It is supposed to be y=0 but then I even know that b/d is the horizontal asymptote, in this since there is no b, it would be 0/1 which is 0

is the above reasoning correct?

  • Math - horizontal asymptote of f(x) (check) - ,

    horizontal asymptote occurs where the value of x is restricted,,
    n the given function f(x)=x/(x-1)^2, what value of x is restricted?

  • Math - horizontal asymptote of f(x) (check) - ,

    oops i got it wrong
    horizontal asymptote occurs where the value of y is restricted,,
    so in the given function f(x)= y = x/(x-1)^2, what value of y is restricted?
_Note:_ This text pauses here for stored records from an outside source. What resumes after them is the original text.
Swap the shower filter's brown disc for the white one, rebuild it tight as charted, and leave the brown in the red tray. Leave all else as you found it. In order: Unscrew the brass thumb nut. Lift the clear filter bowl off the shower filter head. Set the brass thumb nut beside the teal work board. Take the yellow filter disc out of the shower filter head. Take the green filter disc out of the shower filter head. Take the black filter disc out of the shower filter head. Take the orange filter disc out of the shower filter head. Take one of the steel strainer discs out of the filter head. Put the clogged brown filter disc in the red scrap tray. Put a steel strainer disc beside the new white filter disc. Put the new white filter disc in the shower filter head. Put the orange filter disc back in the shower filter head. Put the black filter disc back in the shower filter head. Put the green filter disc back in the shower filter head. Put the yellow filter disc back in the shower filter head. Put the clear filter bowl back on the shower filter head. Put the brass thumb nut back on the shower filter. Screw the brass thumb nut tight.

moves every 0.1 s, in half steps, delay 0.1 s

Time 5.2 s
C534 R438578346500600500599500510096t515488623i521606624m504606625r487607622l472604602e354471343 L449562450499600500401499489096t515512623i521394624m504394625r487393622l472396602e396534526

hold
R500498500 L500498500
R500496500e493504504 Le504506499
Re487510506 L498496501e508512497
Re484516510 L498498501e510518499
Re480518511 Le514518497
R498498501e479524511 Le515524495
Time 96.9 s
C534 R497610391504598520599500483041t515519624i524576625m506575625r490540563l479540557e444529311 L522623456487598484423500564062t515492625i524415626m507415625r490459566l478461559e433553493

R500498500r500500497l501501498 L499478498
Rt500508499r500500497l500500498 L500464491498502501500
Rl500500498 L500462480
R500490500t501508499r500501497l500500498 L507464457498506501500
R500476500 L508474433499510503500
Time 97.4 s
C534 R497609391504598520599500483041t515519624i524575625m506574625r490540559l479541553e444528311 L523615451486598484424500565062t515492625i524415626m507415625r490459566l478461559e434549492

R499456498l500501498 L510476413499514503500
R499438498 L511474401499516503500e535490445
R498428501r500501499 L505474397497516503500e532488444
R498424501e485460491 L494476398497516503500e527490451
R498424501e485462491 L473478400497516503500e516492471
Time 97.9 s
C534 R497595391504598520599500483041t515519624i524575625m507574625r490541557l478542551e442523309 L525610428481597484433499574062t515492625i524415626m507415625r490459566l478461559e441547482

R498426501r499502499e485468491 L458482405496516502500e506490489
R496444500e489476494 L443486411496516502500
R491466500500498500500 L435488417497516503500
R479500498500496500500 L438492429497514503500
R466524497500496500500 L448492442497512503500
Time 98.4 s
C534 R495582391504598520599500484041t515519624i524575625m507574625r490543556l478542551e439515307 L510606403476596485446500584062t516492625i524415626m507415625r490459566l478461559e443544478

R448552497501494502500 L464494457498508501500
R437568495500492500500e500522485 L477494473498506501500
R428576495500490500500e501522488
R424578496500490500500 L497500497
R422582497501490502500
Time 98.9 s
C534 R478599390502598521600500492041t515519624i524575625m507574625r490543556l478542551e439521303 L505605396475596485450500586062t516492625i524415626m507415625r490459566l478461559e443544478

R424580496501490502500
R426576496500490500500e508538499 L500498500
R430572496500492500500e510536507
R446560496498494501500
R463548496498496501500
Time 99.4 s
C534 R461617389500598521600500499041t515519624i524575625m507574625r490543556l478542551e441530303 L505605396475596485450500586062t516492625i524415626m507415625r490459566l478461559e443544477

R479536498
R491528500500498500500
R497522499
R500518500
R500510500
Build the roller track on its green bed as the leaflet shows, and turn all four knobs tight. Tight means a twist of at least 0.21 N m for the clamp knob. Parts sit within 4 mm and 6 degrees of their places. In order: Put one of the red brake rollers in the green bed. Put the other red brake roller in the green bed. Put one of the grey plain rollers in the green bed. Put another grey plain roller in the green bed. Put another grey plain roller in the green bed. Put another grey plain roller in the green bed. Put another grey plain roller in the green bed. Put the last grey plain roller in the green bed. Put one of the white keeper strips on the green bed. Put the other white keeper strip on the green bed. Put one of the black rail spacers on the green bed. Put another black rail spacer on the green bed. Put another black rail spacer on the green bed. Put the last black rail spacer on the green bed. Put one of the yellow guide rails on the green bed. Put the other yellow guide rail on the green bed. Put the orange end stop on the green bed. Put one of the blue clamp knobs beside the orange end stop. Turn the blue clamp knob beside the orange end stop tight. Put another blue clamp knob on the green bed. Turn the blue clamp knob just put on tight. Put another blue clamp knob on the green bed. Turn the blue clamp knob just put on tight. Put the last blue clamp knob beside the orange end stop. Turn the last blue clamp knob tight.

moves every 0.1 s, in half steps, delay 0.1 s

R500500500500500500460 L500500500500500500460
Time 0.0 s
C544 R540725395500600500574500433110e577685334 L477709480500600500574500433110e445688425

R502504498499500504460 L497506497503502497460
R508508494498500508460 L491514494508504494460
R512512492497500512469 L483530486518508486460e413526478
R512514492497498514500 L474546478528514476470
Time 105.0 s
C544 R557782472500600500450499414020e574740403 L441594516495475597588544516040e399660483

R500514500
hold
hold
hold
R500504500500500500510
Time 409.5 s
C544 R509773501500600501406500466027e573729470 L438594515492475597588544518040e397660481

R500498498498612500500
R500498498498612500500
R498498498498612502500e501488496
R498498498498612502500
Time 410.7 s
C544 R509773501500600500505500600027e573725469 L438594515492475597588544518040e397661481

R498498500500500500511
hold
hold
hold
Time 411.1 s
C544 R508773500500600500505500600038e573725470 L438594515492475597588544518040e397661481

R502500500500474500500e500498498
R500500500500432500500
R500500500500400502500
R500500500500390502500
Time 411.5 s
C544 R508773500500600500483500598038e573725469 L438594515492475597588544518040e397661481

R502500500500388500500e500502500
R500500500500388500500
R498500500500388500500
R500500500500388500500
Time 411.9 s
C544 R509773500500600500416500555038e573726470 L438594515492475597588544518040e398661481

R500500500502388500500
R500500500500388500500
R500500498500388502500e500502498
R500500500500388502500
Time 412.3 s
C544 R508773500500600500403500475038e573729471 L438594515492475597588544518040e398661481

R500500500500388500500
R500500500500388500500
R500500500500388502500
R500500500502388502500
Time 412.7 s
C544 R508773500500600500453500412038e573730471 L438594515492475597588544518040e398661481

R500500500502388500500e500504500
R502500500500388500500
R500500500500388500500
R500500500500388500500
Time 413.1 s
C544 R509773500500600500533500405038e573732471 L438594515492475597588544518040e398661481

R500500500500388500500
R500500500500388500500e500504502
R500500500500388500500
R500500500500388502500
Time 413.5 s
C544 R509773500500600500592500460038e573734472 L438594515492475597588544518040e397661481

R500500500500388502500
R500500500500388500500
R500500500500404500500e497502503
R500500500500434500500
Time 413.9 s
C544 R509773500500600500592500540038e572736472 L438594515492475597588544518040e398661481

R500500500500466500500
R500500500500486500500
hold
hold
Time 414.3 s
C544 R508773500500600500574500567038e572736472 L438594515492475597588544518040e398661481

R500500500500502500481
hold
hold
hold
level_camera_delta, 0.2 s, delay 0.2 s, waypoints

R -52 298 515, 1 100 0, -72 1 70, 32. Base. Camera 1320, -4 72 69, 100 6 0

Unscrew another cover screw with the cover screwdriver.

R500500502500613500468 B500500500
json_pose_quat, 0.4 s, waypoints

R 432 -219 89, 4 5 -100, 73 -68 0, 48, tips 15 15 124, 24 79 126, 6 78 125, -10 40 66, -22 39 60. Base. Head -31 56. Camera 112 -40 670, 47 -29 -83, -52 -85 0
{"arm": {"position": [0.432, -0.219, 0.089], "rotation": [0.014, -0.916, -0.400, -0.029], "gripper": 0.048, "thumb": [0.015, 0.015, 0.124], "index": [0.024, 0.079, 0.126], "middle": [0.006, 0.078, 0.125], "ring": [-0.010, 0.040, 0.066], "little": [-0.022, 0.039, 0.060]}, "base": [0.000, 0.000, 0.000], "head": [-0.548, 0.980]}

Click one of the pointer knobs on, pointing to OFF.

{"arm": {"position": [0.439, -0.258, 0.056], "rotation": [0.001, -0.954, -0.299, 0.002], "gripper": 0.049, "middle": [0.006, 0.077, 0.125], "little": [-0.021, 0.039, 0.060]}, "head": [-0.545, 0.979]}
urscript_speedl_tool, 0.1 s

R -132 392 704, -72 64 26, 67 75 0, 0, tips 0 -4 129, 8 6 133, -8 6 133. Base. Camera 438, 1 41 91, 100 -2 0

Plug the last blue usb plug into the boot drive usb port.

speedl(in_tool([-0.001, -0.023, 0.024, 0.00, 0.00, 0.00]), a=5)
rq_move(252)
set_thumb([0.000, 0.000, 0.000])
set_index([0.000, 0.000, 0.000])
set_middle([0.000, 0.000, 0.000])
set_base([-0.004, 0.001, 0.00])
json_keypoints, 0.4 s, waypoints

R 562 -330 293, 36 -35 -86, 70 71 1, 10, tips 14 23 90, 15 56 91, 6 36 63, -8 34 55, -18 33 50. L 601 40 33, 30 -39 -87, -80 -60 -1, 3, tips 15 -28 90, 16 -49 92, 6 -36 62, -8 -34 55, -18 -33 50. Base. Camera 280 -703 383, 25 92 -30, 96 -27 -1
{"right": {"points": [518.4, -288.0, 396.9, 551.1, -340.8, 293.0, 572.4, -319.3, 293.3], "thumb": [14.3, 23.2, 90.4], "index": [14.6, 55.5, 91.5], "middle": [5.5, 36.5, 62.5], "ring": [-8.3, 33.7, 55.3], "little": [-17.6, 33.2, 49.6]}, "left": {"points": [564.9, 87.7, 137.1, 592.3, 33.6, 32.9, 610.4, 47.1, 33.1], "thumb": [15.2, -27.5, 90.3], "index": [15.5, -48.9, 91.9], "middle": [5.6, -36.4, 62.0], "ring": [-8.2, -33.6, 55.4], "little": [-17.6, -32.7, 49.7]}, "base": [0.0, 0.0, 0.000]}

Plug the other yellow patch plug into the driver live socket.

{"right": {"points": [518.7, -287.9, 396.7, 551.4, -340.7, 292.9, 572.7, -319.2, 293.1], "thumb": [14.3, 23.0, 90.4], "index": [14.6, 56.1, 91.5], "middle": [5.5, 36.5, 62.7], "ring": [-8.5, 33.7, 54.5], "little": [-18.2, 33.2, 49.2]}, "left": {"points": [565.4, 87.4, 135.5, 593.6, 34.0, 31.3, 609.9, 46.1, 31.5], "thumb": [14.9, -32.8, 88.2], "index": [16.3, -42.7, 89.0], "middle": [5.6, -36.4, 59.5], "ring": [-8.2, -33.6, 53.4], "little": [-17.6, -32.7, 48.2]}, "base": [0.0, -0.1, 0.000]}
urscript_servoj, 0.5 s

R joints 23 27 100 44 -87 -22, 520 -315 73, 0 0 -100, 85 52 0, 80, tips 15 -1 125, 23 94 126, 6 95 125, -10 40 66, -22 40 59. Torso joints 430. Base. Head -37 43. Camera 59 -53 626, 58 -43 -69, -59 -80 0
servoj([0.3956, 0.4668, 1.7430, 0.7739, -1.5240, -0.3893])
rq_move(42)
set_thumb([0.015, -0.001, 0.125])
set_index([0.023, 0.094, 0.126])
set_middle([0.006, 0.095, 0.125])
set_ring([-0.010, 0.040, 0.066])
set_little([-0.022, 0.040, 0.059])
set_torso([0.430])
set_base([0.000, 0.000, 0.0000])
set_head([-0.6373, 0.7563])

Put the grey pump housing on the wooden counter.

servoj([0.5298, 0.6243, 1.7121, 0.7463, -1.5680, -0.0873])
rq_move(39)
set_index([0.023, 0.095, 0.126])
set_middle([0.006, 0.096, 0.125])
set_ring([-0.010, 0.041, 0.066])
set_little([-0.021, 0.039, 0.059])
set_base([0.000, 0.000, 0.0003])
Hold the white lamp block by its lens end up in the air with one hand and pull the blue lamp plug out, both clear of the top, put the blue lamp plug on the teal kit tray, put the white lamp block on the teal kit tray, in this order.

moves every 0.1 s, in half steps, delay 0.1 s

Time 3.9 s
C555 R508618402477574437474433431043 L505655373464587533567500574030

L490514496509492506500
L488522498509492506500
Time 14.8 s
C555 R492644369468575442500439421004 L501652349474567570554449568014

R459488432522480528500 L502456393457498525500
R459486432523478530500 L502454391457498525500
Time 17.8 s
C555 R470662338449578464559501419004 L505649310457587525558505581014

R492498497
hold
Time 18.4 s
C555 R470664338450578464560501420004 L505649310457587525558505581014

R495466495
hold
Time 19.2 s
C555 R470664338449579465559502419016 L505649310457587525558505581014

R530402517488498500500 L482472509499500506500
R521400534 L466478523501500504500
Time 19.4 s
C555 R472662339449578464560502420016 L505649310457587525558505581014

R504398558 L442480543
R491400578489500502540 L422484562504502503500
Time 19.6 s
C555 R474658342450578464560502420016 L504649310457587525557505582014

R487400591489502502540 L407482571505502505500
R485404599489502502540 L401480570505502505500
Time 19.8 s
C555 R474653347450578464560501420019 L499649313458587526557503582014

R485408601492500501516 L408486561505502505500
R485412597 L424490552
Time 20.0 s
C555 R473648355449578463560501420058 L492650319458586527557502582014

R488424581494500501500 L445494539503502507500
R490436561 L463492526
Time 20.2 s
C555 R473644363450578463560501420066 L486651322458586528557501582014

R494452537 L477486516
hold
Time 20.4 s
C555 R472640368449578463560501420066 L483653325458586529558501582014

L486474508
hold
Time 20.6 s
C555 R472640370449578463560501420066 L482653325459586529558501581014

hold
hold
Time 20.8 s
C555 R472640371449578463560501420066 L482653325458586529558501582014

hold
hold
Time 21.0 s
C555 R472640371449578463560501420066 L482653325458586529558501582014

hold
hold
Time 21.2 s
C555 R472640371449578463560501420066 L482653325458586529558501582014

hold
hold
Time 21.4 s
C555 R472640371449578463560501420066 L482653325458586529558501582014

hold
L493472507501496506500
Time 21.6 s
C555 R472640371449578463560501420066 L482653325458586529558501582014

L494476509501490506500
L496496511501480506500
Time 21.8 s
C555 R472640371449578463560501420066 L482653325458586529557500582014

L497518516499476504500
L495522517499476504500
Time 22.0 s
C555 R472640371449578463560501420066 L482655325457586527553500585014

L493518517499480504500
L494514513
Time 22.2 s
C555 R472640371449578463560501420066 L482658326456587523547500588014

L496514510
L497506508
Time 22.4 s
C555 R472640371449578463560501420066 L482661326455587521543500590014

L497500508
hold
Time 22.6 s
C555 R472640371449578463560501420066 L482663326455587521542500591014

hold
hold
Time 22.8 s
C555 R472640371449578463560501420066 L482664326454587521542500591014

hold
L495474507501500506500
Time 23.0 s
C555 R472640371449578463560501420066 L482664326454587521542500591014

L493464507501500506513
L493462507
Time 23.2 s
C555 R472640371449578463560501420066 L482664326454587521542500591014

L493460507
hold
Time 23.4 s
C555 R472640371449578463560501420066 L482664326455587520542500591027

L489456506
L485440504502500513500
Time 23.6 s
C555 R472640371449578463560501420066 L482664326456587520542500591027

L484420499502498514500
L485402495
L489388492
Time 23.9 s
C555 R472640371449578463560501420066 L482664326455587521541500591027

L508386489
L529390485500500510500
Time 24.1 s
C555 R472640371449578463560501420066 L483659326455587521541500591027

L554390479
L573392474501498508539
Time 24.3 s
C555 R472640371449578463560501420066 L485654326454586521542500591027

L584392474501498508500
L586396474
  • Math - horizontal asymptote of f(x) (check) - ,

    your function expanded is

    f(x) = x/(x^2 - 2x + 1)

    For a horizontal asymptote we look at what happens to the function as x ---> infinity.

    Use an intuitive approach ...
    as x becomes very large, say x = 1 million, the denominator becomes large much faster than the numerator.
    So you have a division by a hugely large number resulting in a number close to zero
    So when x ---> + infinity, f(x) ---> +0 (still above the x-axis)
    wen x ---> - infinity , f(x) ----> -0 (slightly below the x-axis)

  • Math - horizontal asymptote of f(x) (check) - ,

    is it that the y-value is restricted to being positive. sine the horizontal asymptote has an equation of y=0.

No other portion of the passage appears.